Final question to the OP,

Can you go back a couple snapshots and get a complete restore?

No, the backup command doesn’t verify that all chunks are present before it is complete. A prune command with the -exclusive option may remove some chunks before the snapshot file is uploaded as the last step of the backup command. Therefore, if you can’t absolutely exclude the possibility of a prune -exclusive command you should run the check command.

If a chunk somehow disappears on the storage- will it get re-uploaded at the next backup?

Only if you run backup -hash, otherwise Duplicacy will always assume that all chunks referenced by the last snapshot exist.

3 chunks are missing in total starting from my 2nd oldest revision 22 up to the latest revision 74. Revision 1 is fine - trying to recover now.
I had the “Prune snapshots after first backup” checkbox enabled in the GUI though…

Can you implement the -hash option into the GUI please, make Duplicacy more fail-proof? Finding out the hard way is quite unsatisfactory as you can imagine… :frowning:

I don’t care much about speed, I care about my data.

Couple more questions"

A prune command with the -exclusive option may remove some chunks before the snapshot file is uploaded as the last step of the backup command.

This would only happen if multiple concurrent operations are happening to the same storage … is that correct? If I am the only user backing up to a particular storage- then would this ever happen?

And lets say that we run the -check command to be sure of no missing chunks… If I find a missing chunk- what do we do then to get those chunks re-established? I guess you probably answered this… the only way to do this is run backup -hash? Is that right?

I feel a little concerned about this. Can you help me become a little less so? :slight_smile:

This would only happen if multiple concurrent operations are happening to the same storage … is that correct? If I am the only user backing up to a particular storage- then would this ever happen?

This would only happen if multiple concurrent operations are happening to the same storage AND you run the prune command with the -exclusive option. You can run the prune command without the -exclusive option if there are multiple concurrent operations to the same storage.

The key here is the -exclusive option. It assumes the exclusive access to the storage so by definition you can’t have another backup that is in progress.
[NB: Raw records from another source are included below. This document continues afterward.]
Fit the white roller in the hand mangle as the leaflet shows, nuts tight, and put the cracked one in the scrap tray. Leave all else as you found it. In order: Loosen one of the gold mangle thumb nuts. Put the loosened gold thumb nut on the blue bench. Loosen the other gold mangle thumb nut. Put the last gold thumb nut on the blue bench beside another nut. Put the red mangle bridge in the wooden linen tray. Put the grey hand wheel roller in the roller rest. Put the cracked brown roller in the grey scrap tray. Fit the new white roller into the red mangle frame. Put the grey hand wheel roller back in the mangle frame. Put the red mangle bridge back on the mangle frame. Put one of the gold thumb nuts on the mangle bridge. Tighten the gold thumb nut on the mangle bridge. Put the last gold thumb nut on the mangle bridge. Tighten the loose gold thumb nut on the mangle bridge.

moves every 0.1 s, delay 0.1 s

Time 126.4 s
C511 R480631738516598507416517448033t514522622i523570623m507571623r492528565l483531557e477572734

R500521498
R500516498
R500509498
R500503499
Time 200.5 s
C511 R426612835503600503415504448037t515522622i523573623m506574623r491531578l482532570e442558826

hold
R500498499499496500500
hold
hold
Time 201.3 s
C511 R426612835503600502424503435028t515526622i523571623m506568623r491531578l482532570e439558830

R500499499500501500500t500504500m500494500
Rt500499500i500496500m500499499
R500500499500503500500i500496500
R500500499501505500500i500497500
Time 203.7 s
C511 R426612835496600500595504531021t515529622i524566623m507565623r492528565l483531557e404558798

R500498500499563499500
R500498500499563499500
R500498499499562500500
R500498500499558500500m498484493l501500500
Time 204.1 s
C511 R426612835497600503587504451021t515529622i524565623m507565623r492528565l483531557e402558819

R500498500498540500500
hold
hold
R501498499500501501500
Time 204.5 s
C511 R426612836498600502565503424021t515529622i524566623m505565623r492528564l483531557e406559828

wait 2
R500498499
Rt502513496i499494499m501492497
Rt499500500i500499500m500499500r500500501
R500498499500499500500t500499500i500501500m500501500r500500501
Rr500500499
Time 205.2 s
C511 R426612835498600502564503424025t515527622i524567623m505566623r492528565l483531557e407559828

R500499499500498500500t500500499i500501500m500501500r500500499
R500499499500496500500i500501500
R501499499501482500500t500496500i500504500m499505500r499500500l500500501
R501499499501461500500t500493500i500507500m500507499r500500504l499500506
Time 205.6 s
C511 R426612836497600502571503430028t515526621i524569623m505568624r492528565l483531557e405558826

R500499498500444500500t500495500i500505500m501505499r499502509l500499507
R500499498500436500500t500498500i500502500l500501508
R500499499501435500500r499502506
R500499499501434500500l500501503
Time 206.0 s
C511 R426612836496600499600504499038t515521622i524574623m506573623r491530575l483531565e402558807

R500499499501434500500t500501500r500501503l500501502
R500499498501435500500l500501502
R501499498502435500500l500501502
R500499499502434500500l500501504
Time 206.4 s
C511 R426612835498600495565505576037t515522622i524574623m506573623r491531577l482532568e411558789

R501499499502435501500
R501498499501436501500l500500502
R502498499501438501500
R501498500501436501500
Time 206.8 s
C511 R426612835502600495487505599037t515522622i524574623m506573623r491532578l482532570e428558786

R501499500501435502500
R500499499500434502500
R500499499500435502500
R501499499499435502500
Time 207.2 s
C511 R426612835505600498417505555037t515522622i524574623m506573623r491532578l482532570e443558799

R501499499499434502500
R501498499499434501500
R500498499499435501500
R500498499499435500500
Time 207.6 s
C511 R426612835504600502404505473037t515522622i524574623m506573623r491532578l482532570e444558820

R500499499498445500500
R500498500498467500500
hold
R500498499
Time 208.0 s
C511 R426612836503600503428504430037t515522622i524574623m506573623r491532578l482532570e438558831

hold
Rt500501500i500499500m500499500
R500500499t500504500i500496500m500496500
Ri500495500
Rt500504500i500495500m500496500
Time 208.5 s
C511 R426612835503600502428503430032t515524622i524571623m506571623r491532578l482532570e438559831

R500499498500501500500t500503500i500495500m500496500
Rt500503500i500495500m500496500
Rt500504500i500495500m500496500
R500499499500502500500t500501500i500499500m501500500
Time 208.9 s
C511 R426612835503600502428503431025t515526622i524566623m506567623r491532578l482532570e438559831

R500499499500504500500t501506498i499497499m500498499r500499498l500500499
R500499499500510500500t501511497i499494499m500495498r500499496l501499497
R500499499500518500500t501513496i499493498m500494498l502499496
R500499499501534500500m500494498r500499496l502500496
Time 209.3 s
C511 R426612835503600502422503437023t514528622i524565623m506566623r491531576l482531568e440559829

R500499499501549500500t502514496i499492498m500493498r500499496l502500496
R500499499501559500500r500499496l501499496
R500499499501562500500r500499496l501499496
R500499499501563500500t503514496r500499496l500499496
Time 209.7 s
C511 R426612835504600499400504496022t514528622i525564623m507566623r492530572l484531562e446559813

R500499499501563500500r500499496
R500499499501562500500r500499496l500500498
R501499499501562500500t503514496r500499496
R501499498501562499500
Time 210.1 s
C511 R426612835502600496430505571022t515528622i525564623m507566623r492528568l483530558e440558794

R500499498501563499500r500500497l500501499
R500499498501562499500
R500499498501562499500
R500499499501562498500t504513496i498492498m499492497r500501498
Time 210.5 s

If you find a missing chunk, then first make sure it doesn’t exist in the storage. If it does exist then it is a different issue. Then check the prune logs under the .duplicacy/logs directory to see when the chunk was removed. This is to confirm this isn’t a Duplicacy bug. If it was deleted accidentally (due to the use of the -exclusive option), then run duplicacy backup -hash hoping it may be able to recreate the same chunk. However, if the on-disk files already changed then you may not be able to recreate it.

Thank you very much This makes sense.

But lets say I want to be sure that my most recent backup is good… regardless of any corruption that may have happened on the storage previously… what do I have to do… run the backup with -hash?

Also- reading the documentation on -hash – I dont quite understand how that accomplishes what we want. Can you explain just a bit please?

THANK YOU!

Run duplicacy check -r revision is probably enough under most circumstances, but if you are worried about the reliability of the storage then duplicacy check -r revision -files, which basically downloads every file to verify they have the right hashes and thus may take a long time.

The -hash option rescans all the files in the repository without checking if they have been changed. In doing so they will blindly attempt to upload every chunk it creates, but skip the upload if the chunk already exists. Therefore it may have a chance to recreate a missing chunk.

ok thanks.

I guess I dont understand really what to do about this.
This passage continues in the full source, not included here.